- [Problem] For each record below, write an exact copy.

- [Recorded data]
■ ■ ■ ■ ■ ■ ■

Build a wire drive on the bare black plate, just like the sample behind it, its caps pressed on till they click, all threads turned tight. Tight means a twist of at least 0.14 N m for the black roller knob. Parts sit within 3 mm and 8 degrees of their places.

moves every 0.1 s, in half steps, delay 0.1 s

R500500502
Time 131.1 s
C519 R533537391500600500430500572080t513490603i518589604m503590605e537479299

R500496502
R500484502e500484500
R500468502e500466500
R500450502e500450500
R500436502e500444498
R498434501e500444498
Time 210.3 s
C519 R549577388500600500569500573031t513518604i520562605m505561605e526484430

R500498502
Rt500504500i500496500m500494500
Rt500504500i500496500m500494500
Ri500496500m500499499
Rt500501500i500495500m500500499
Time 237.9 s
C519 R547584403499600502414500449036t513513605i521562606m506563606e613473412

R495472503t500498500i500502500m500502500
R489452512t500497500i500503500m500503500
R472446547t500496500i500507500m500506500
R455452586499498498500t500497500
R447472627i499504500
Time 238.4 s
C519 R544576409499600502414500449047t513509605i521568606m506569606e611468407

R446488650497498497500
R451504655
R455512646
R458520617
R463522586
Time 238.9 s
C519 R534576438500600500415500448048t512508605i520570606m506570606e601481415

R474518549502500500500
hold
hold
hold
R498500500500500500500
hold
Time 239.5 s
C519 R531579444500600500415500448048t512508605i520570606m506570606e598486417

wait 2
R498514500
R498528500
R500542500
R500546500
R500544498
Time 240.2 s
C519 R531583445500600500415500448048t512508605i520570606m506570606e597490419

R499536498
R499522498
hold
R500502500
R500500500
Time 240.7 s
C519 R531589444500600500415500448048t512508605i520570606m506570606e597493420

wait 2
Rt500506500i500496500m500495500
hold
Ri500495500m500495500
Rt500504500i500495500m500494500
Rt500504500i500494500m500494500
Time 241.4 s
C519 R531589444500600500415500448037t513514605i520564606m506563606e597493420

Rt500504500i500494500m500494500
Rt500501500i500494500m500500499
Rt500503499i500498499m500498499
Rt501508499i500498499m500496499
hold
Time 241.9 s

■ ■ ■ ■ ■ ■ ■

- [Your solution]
Build a wire drive on the bare black plate, just like the sample behind it, its caps pressed on till they click, all threads turned tight. Tight means a twist of at least 0.14 N m for the black roller knob. Parts sit within 3 mm and 8 degrees of their places.

moves every 0.1 s, in half steps, delay 0.1 s

R500500502
Time 131.1 s
C519 R533537391500600500430500572080t513490603i518589604m503590605e537479299

R500496502
R500484502e500484500
R500468502e500466500
R500450502e500450500
R500436502e500444498
R498434501e500444498
Time 210.3 s
C519 R549577388500600500569500573031t513518604i520562605m505561605e526484430

R500498502
Rt500504500i500496500m500494500
Rt500504500i500496500m500494500
Ri500496500m500499499
Rt500501500i500495500m500500499
Time 237.9 s
C519 R547584403499600502414500449036t513513605i521562606m506563606e613473412

R495472503t500498500i500502500m500502500
R489452512t500497500i500503500m500503500
R472446547t500496500i500507500m500506500
R455452586499498498500t500497500
R447472627i499504500
Time 238.4 s
C519 R544576409499600502414500449047t513509605i521568606m506569606e611468407

R446488650497498497500
R451504655
R455512646
R458520617
R463522586
Time 238.9 s
C519 R534576438500600500415500448048t512508605i520570606m506570606e601481415

R474518549502500500500
hold
hold
hold
R498500500500500500500
hold
Time 239.5 s
C519 R531579444500600500415500448048t512508605i520570606m506570606e598486417

wait 2
R498514500
R498528500
R500542500
R500546500
R500544498
Time 240.2 s
C519 R531583445500600500415500448048t512508605i520570606m506570606e597490419

R499536498
R499522498
hold
R500502500
R500500500
Time 240.7 s
C519 R531589444500600500415500448048t512508605i520570606m506570606e597493420

wait 2
Rt500506500i500496500m500495500
hold
Ri500495500m500495500
Rt500504500i500495500m500494500
Rt500504500i500494500m500494500
Time 241.4 s
C519 R531589444500600500415500448037t513514605i520564606m506563606e597493420

Rt500504500i500494500m500494500
Rt500501500i500494500m500500499
Rt500503499i500498499m500498499
Rt501508499i500498499m500496499
hold
Time 241.9 s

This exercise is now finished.